Running close behind: BULaMU, a family of small language models trained from scratch for Luganda — a low-resource language with millions of speakers that the foundation model labs have largely ignored because it doesn't move the benchmark needle. The researcher trained 20M, 47M, and 110M parameter models and got them running fully offline on Android, no GPU. This is the kind of work that matters to actual humans on the receiving end of AI development, which is a population the industry routinely forgets exists.
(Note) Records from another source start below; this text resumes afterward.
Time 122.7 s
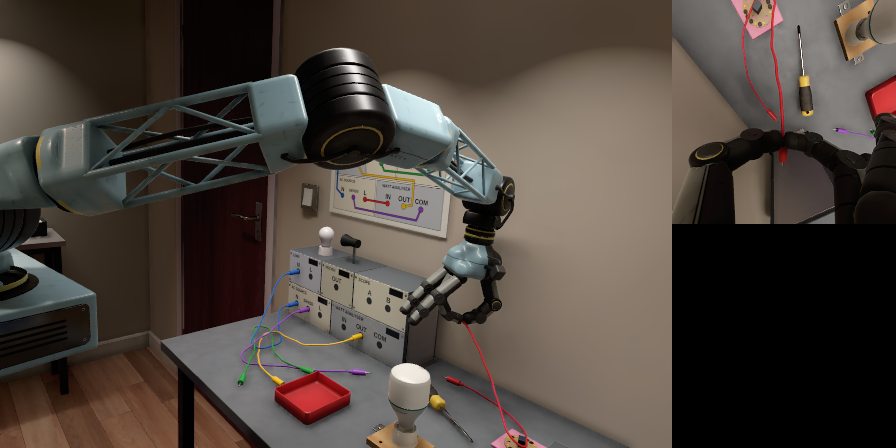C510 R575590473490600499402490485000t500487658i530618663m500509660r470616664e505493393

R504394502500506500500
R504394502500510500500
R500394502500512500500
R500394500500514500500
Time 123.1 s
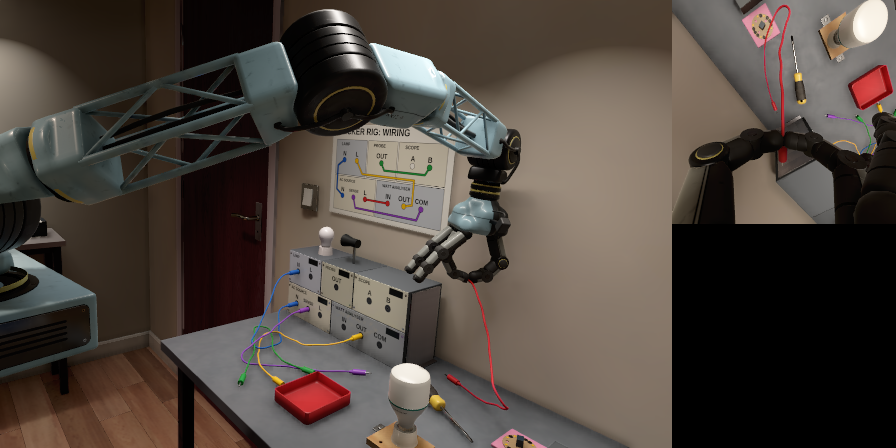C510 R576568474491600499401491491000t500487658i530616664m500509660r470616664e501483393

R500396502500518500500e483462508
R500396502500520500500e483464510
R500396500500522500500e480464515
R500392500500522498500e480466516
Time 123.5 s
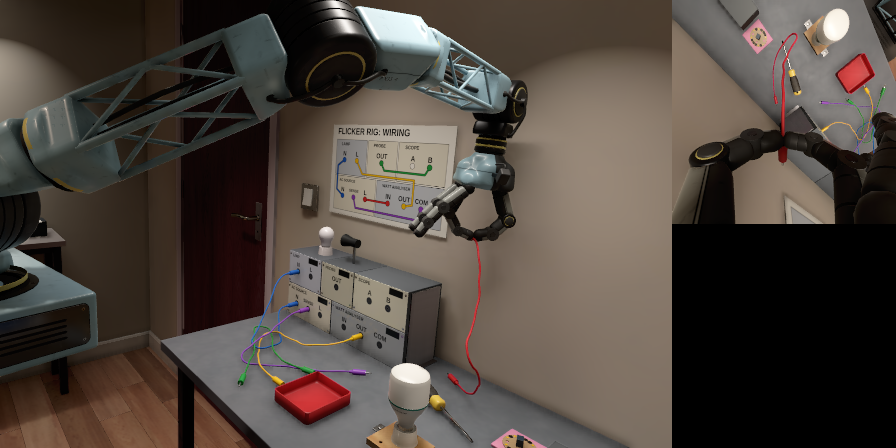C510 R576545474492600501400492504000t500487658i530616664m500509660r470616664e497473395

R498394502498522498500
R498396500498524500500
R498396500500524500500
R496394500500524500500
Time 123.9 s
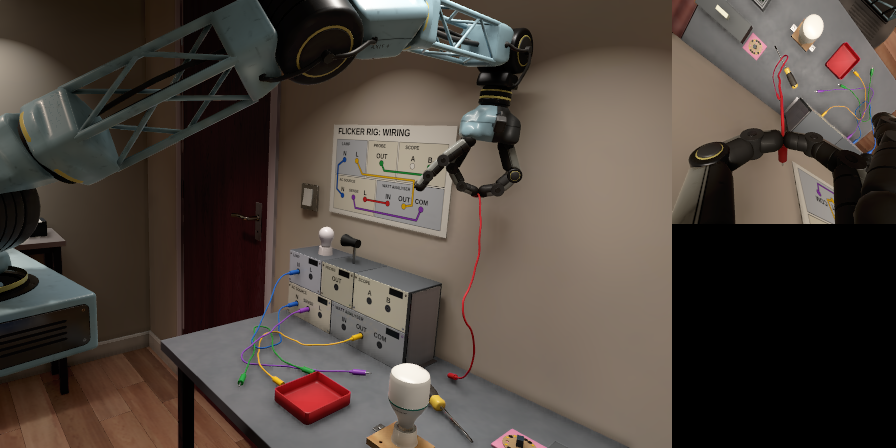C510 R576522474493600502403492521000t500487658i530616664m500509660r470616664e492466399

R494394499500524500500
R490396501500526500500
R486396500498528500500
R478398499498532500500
The "what's actually breaking in your agent setup" thread is worth your time if you're building anything serious. The consensus failure mode: silent errors. Wrong answer, confident delivery, no signal that anything went wrong. Tool calls that returned nothing and the agent just... continued. This is not a model problem, it's an architecture problem, and the people who've solved it are solving it through verification layers and policy gates, not by hoping the next model is smarter. The local Qwen3 browser agent write-up gestures at this correctly — stop trusting the model, start verifying state.

The ZINC inference engine written in Zig for AMD consumer GPUs is exactly the kind of thing that should exist and mostly doesn't. ROCm's consumer card support remains, charitably, a work in progress. Someone got tired of waiting.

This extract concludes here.